RELATED: Ohio State backup QB earns Big Ten honor

Beyond refining the process, there is also the substance of the Ohio State offense.

In all likelihood, the Buckeyes have yet to show everything they can do because game situations haven’t drawn all out all of the bells and whistles attached to this year’s attack yet.

For example: What will they do when the chips are down on fourth-and-1 late in a close game?

Up to now, the answer during the Meyer era has typically been ram the quarterback into the line.

Will that still be the case with first-year starting quarterback Dwayne Haskins, who is not the same type of runner predecessors as J.T. Barrett and Braxton Miller?

Teams are also bound to see how Ohio State is attacking, particularly with the intermediate passing game, and adjust.

Only time will tell how Ohio State will answer, but every game gives the Buckeyes another chance to grow.

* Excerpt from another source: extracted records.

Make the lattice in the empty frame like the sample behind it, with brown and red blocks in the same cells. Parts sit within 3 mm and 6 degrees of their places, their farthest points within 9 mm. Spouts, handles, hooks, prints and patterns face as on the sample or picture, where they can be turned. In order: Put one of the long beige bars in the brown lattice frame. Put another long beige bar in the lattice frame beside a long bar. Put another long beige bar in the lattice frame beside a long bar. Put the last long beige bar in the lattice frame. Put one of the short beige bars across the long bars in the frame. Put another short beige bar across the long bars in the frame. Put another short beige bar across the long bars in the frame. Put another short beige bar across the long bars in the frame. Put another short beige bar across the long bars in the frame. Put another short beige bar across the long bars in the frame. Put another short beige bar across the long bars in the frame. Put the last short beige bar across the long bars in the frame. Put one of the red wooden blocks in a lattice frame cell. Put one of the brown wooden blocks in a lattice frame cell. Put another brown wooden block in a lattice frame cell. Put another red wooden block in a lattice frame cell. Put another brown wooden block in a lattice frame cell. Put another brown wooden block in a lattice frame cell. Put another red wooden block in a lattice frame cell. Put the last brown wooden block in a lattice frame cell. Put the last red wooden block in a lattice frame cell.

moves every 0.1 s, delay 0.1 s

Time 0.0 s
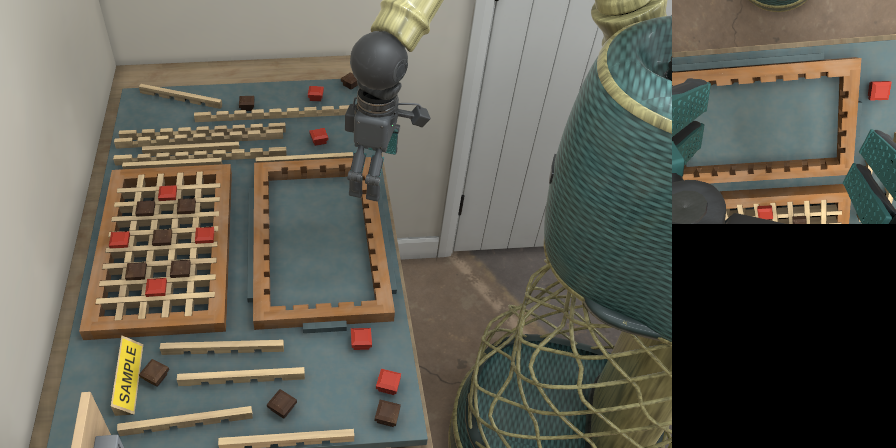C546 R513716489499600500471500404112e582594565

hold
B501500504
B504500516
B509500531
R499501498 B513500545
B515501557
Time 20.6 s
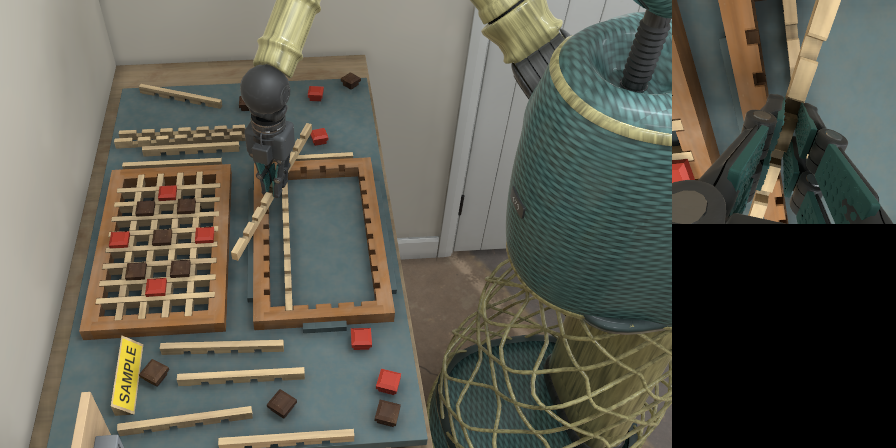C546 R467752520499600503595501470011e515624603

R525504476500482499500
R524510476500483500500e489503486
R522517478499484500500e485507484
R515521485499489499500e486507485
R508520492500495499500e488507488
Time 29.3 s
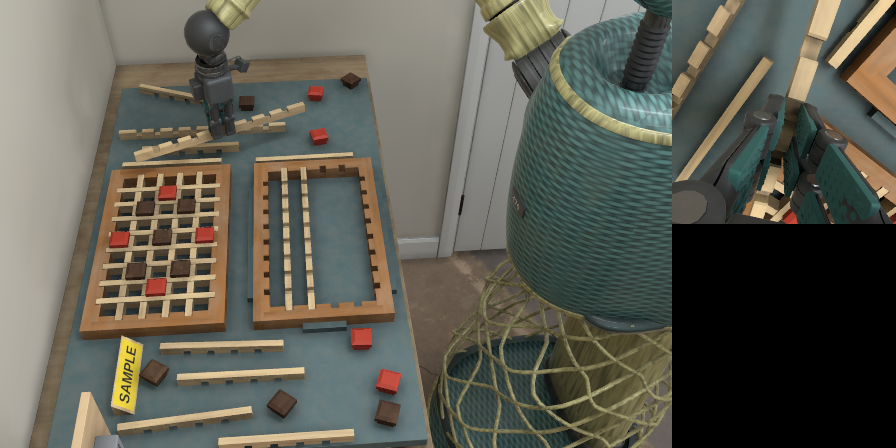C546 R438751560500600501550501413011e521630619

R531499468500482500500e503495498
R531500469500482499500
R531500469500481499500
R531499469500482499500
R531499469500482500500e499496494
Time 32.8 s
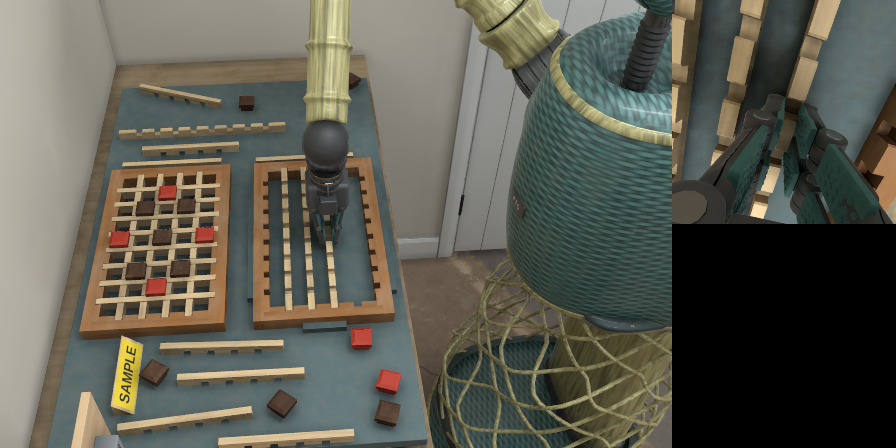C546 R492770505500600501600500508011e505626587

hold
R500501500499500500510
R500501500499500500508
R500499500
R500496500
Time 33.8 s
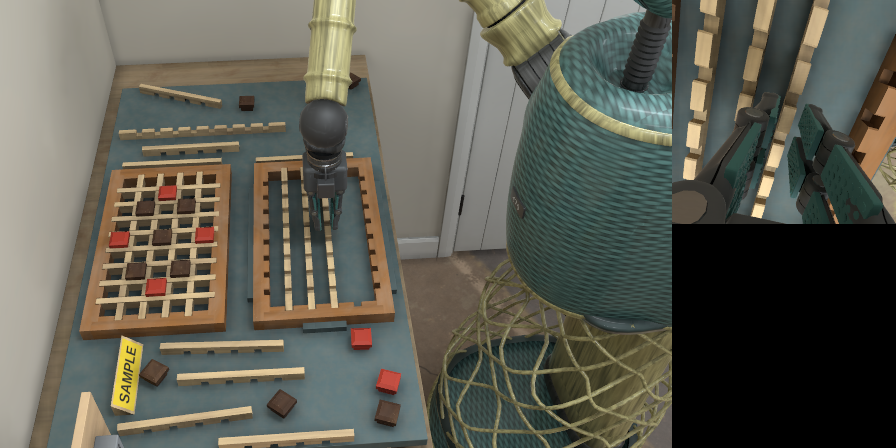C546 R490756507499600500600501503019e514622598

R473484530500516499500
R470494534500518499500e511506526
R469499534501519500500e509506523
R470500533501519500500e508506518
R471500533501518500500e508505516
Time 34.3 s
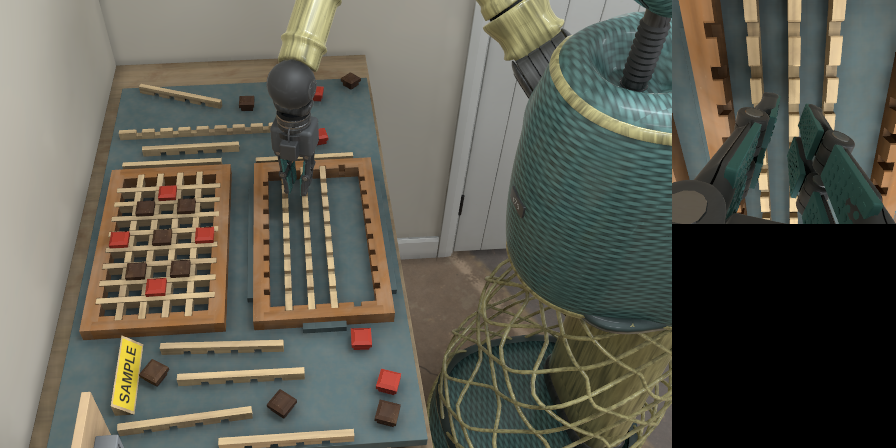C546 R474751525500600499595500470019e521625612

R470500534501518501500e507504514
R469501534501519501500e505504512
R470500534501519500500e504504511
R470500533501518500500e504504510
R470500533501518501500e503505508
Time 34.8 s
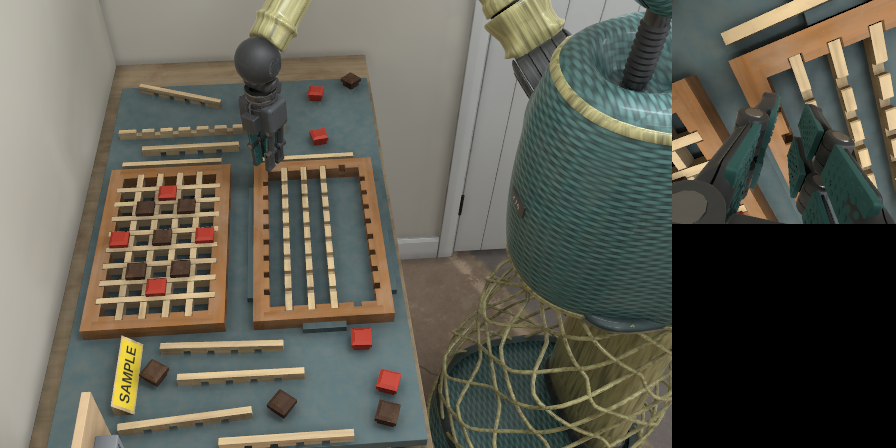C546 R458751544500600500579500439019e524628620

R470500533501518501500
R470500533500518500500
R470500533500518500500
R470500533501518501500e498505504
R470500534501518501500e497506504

“As you’re going along, sometimes the defense gives you looks, sometimes guys who haven’t played a lot of football are put into situations where they haven’t experienced that before,” Day said.

“Usually the first time that happens, they fail and then they learn from it. What makes good players great is when they do make a mistake, they can learn from it and it doesn’t happen again, but we still have a lot of first-time guys on the team, so they are learning as it goes.”